Della serie: signori, togliamo 2 punti ai vostri rivali e vi diamo la possibilità di prendere un altro giocatore. Ce la fate oppure no? A questo punto, per l'amor di dio e di un pubblico a parole sempre decantato, vezzeggiato ed elogiato (“il nostro primo sponsor”), Alberani e i suoi fratelli avrebbero dovuto rintracciare il free-agent sulla faccia della terra più vicino ad un concetto Michael Jordan e firmarlo – costi quel che costi, fossero anche 20.000 dollari – per un mese. E se Michael Jordan vi pare troppo, sarebbe bastato un Teo Alibegovic della situazione, sì, insomma un salvatore della patria. Per la società, regale nell'incasinarsi la vita e impareggiabile nel trasformare un comodo campionato da 10° posto in un incubo senza fine, una specie di redenzione finale, un colpo di reni generoso dopo mesi di porcate e spilorcerie. Un ultimo, estremo tentativo per dare una defibrillata ad un gruppo debole, mal guidato e in totale sfiducia. Il minimo che si possa dare a chi ti ha immeritatamente amato per 8 mesi, per 'provare' ('riuscire' a far qualcosa di decente quest'anno è concetto ben più complesso) ad evitare l'onta della prima retrocessione della secolare storia del basket forlivese dalla 2° alla 3° serie.

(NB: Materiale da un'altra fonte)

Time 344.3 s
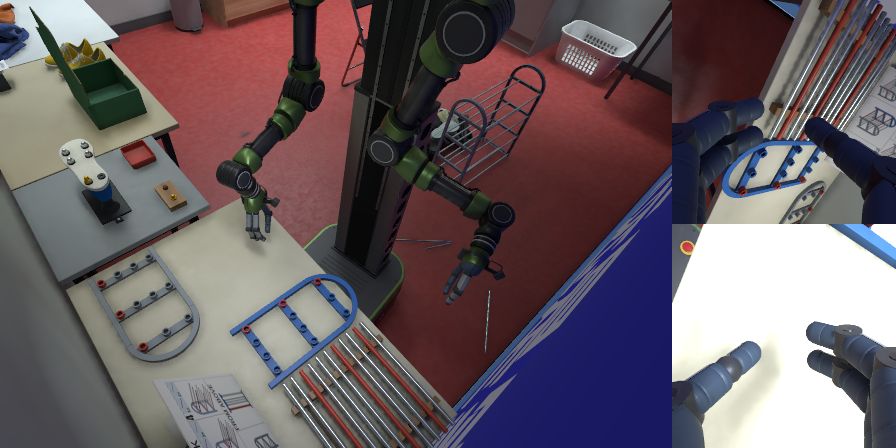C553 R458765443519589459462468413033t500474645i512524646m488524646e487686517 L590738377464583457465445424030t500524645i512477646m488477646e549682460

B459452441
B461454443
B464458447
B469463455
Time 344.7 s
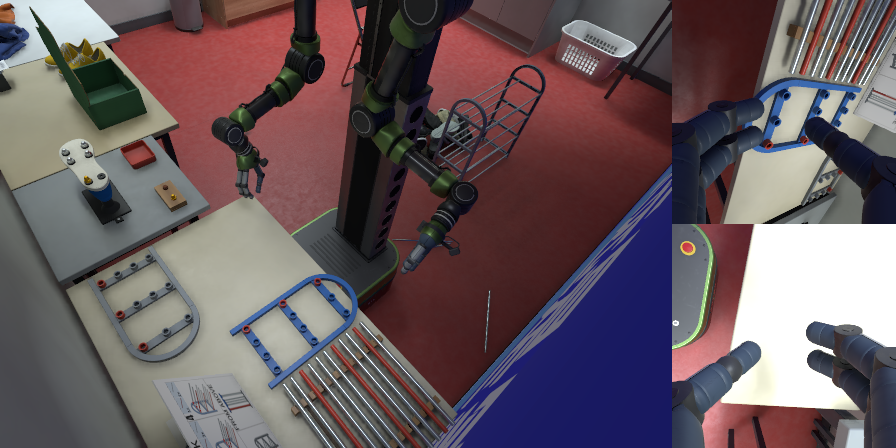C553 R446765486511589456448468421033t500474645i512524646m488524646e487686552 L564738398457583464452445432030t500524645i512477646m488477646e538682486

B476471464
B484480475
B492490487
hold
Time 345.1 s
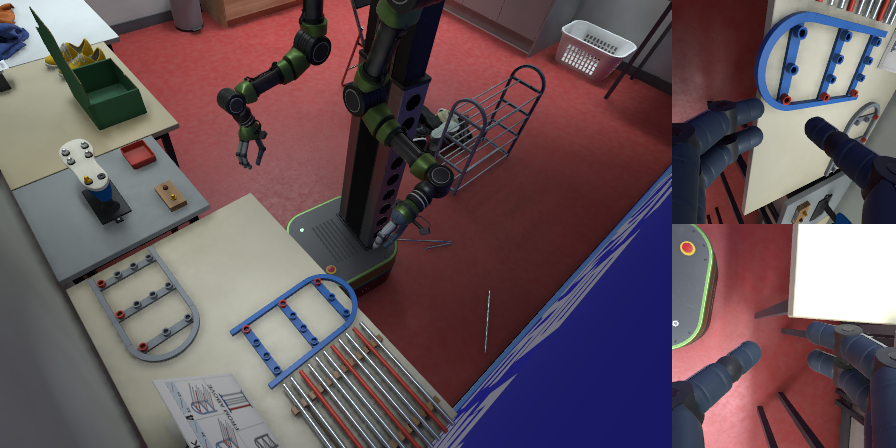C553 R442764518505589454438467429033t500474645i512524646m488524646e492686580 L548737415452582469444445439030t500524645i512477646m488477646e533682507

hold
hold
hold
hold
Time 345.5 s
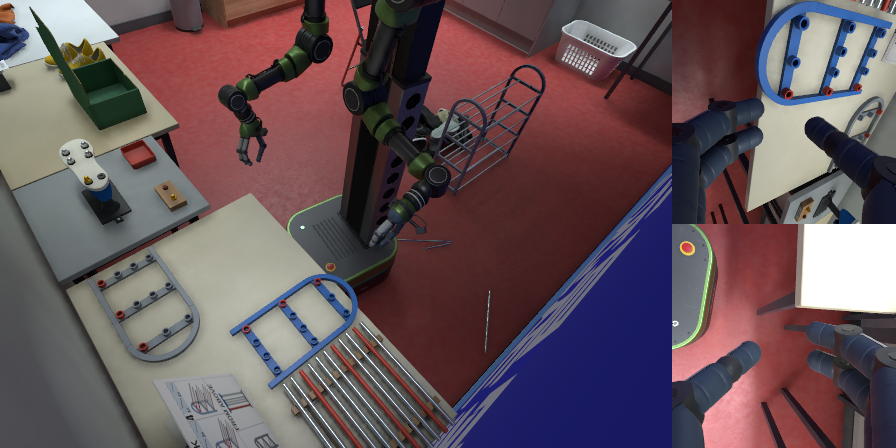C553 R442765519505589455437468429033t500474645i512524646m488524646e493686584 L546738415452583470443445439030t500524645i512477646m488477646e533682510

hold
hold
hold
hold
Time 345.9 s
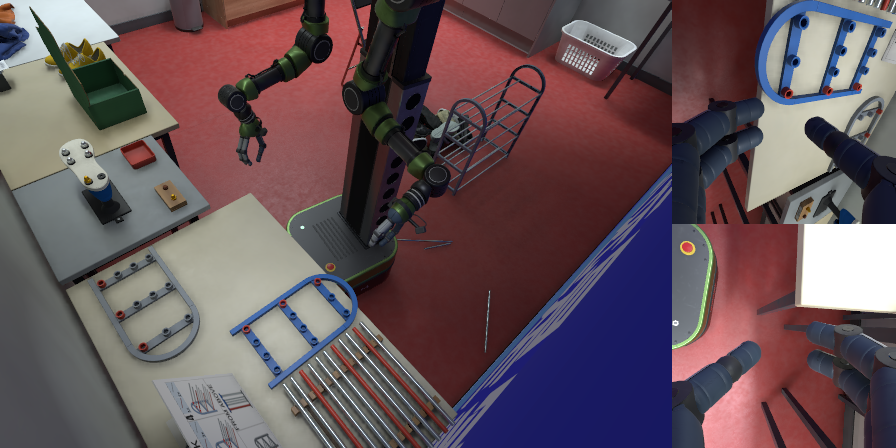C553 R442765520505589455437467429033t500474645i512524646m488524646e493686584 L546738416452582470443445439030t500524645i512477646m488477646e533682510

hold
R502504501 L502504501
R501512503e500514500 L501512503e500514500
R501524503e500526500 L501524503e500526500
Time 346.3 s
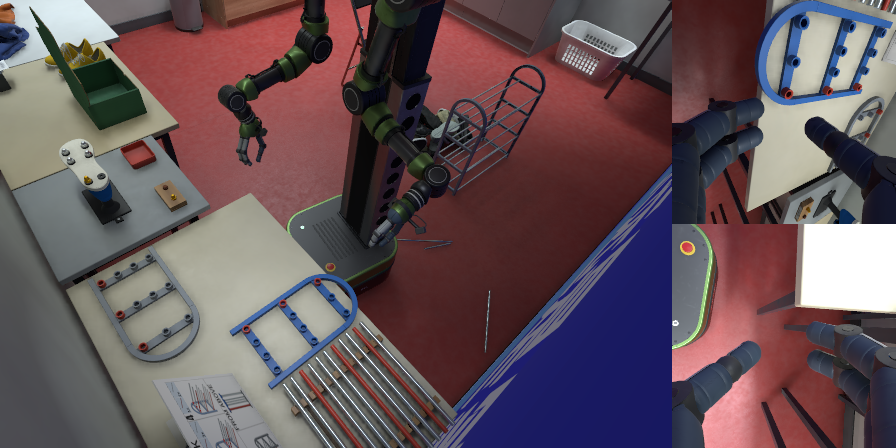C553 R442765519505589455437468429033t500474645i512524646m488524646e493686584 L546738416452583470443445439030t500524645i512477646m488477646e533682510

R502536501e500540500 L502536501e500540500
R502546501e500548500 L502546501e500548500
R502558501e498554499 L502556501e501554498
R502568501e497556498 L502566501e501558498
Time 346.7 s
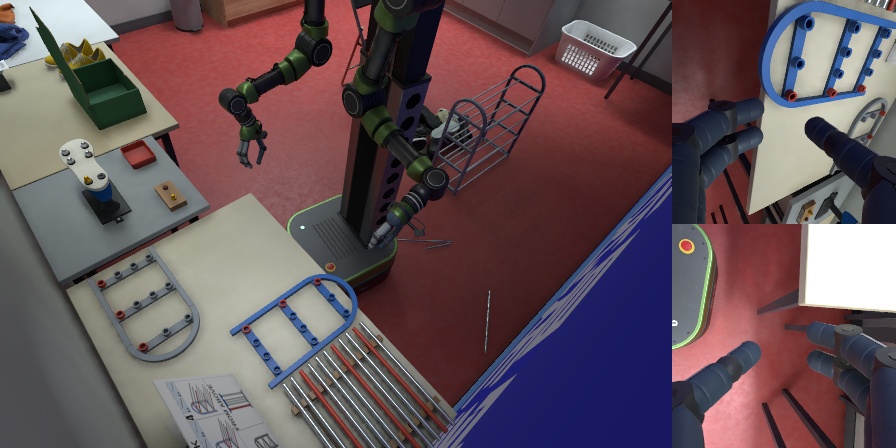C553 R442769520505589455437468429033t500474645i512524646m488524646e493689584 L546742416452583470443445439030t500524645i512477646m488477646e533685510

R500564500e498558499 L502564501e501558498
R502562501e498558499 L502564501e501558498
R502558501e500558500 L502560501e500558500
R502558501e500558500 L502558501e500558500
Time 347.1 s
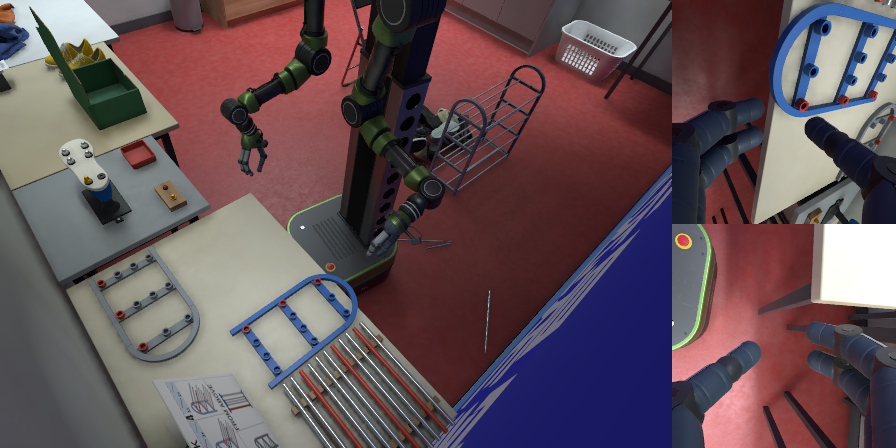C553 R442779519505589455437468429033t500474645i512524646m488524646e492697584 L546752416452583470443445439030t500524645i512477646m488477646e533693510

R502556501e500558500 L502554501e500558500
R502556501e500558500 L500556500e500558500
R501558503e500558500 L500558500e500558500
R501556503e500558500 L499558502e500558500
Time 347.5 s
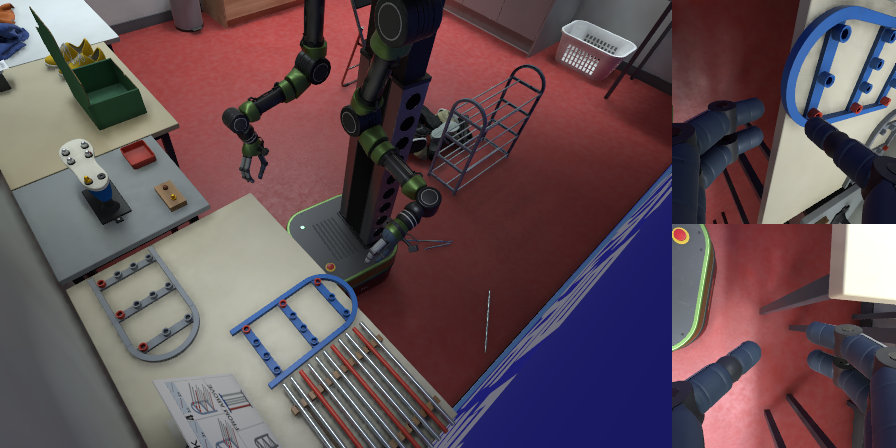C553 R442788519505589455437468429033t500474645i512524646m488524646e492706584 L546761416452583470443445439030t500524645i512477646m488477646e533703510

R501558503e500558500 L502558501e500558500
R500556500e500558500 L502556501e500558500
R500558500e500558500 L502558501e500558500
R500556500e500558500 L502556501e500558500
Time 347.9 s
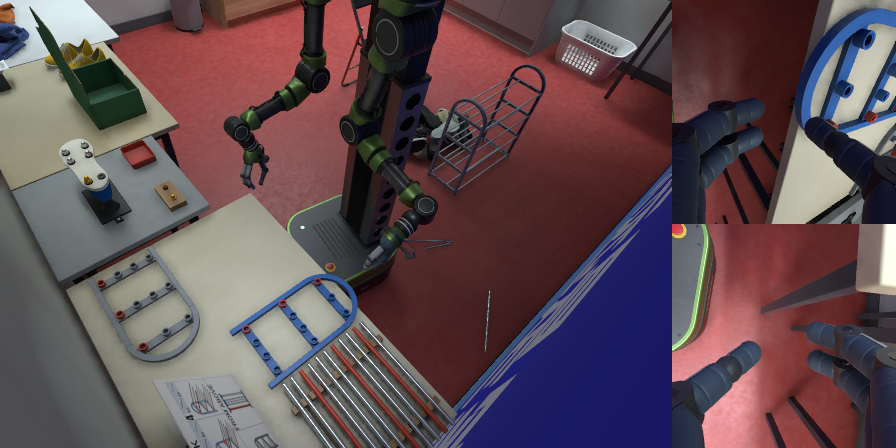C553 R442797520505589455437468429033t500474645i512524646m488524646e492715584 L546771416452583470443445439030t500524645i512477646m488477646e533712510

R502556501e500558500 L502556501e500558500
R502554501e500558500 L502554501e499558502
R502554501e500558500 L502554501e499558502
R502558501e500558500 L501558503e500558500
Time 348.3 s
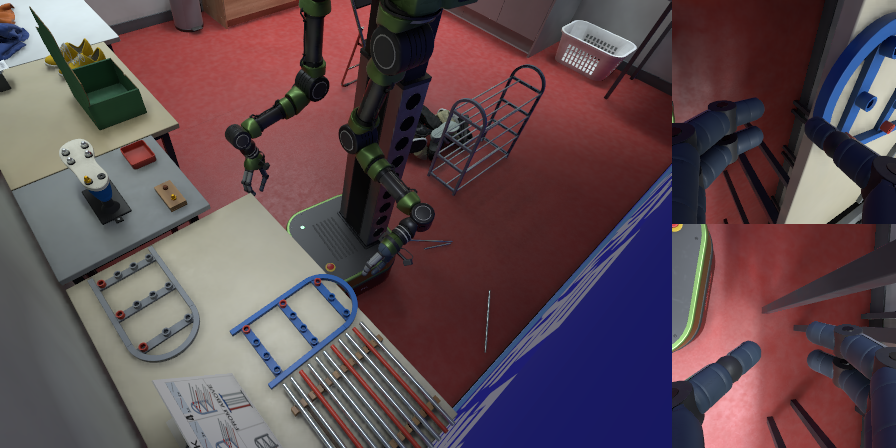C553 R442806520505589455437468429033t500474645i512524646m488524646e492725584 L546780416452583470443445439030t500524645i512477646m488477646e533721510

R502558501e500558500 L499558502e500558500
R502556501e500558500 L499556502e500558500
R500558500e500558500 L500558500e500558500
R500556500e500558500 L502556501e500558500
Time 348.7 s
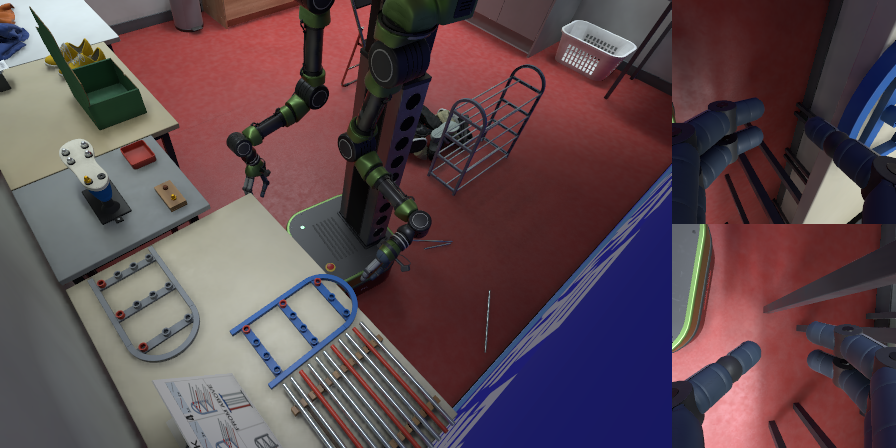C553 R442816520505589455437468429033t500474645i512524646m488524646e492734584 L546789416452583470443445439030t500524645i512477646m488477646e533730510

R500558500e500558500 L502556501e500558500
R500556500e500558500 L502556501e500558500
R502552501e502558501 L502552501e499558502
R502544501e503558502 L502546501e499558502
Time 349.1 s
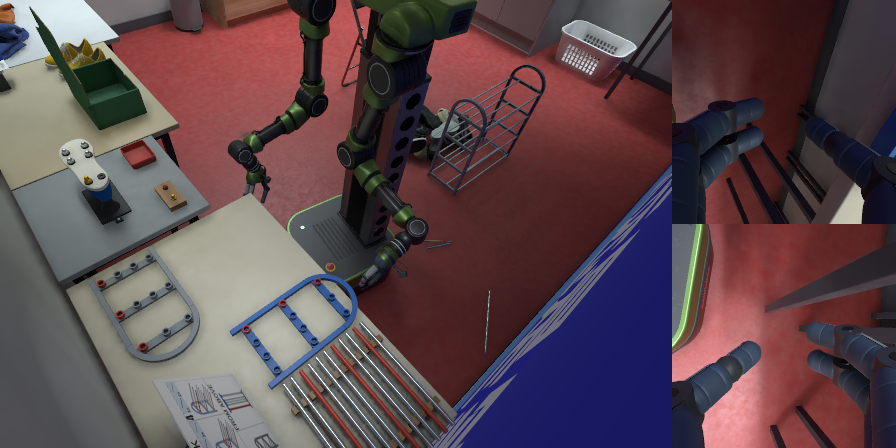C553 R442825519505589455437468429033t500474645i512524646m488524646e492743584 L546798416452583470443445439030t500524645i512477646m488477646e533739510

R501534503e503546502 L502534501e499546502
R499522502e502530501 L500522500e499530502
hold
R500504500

Per una settimana fanno finta di cercare qualcuno: un 40enne, uno svedese negro che gioca a Cipro, esce perfino il nome di gente che gioca delle semifinali per il titolo in Argentina (non esattamente il Burkina Faso) e che – sì, certo, come no - aspetterebbe solo la chiamata dall'Italia giusto in tempo per venire a retrocedere dalla 2° alla 3° divisione. Alla fine che succede? Ci riscaldano per la trentesima volta la zoppicante minestra-Nardi, millantando la fumosa ipotesi di qualche 'minuto di qualità' da parte del finto leader italo-americano. Intanto squadra ("Ci serve una vittoria per sbloccarci" Luca Campani) e allenatore ("Non è proprio il nostro anno" Nenad Vucinic) oscillano, come vedete, tra sterilissimi dischi rotti e geniali intuizioni, mentre in società prosegue - imperterrita - la silente guerra per bande. Arpaia, disturbato da agitazioni sindacali interne alla sua Pavital, assiste compassato; Alberani conta i giorni per levar le tende; Grazioso dietro le quinte tenta di rastrellare in ottica ripartenza; Genesi cloroformizza il contesto. Divisi su tutto, tranne che su un concetto: "Non possono gravare altre spese sulle spalle dei soci". E del resto con il ripescaggio pressochè garantito, perchè sbattersi e spendere?
Completano il quadro i 3.000 del Palafiera: costretti ad un duplice sacrificio. Assistere stereofonicamente ad una retrocessione e, non bastasse, al pessimo spettacolo che prende corpo a bordocampo.